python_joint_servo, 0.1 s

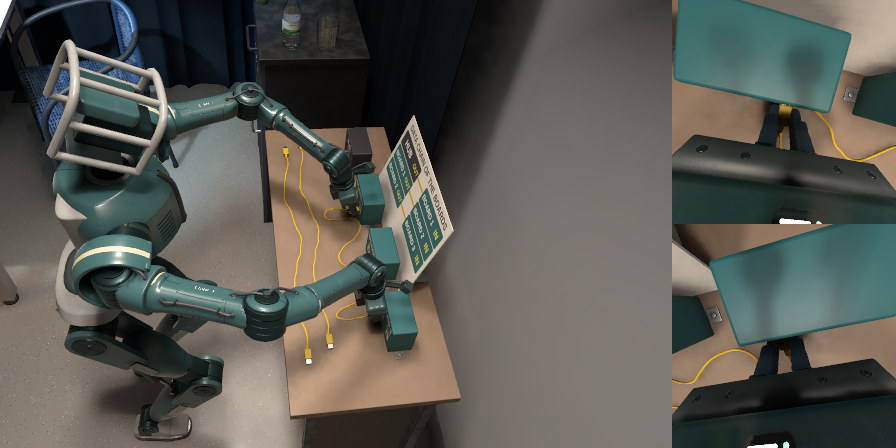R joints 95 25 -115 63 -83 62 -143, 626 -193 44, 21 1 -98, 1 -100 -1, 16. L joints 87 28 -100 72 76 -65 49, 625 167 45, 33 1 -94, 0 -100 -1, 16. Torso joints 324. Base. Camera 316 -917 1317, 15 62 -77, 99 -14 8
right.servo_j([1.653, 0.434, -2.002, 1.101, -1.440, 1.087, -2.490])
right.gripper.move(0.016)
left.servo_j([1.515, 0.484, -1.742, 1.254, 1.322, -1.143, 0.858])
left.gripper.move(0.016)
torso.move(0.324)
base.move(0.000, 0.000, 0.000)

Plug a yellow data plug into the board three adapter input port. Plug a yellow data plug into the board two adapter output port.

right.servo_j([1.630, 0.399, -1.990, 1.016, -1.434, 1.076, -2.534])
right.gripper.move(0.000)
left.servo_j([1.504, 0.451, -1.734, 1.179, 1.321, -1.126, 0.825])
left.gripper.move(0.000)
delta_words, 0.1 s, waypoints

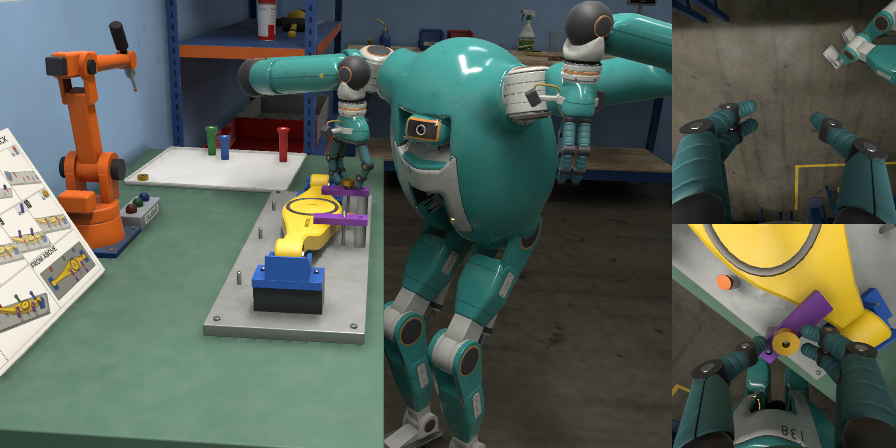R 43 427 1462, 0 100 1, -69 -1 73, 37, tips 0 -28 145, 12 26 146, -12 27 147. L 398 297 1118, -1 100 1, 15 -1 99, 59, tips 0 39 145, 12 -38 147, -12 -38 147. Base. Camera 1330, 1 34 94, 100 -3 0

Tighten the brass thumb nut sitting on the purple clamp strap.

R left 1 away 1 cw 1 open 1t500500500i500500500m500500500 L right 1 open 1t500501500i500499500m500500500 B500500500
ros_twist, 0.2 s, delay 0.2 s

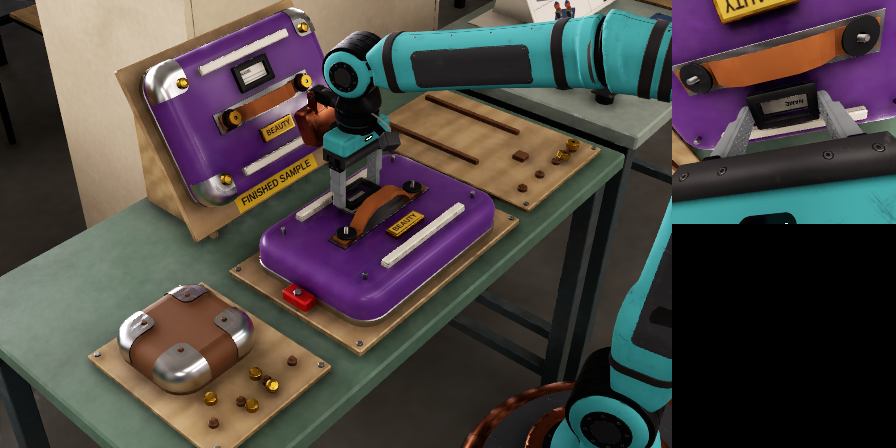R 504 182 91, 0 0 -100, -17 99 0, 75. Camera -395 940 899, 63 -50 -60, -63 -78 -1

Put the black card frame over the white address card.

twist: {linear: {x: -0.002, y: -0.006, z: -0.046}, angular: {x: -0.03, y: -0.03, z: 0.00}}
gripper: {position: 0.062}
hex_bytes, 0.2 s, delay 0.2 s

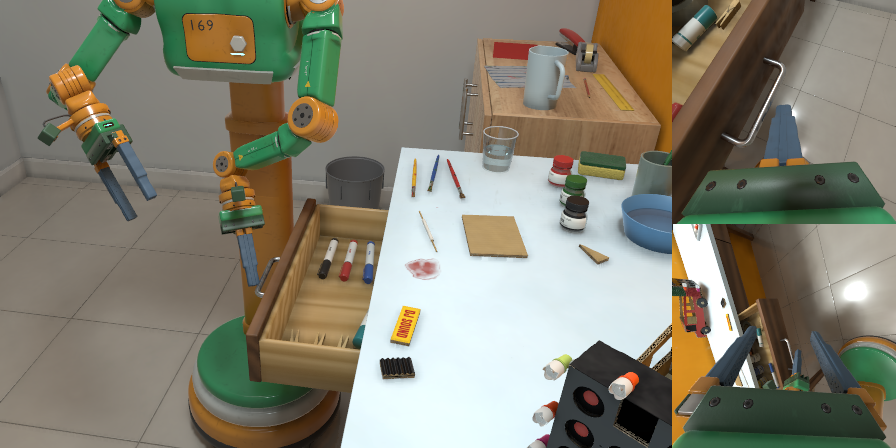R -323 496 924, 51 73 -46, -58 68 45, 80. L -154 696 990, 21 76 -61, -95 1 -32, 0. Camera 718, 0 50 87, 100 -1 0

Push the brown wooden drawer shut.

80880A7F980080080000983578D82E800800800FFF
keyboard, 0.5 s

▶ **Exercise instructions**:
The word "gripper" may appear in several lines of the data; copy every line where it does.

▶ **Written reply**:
right.gripper.move(0.016)
left.gripper.move(0.016)
right.gripper.move(0.000)
left.gripper.move(0.000)
gripper: {position: 0.062}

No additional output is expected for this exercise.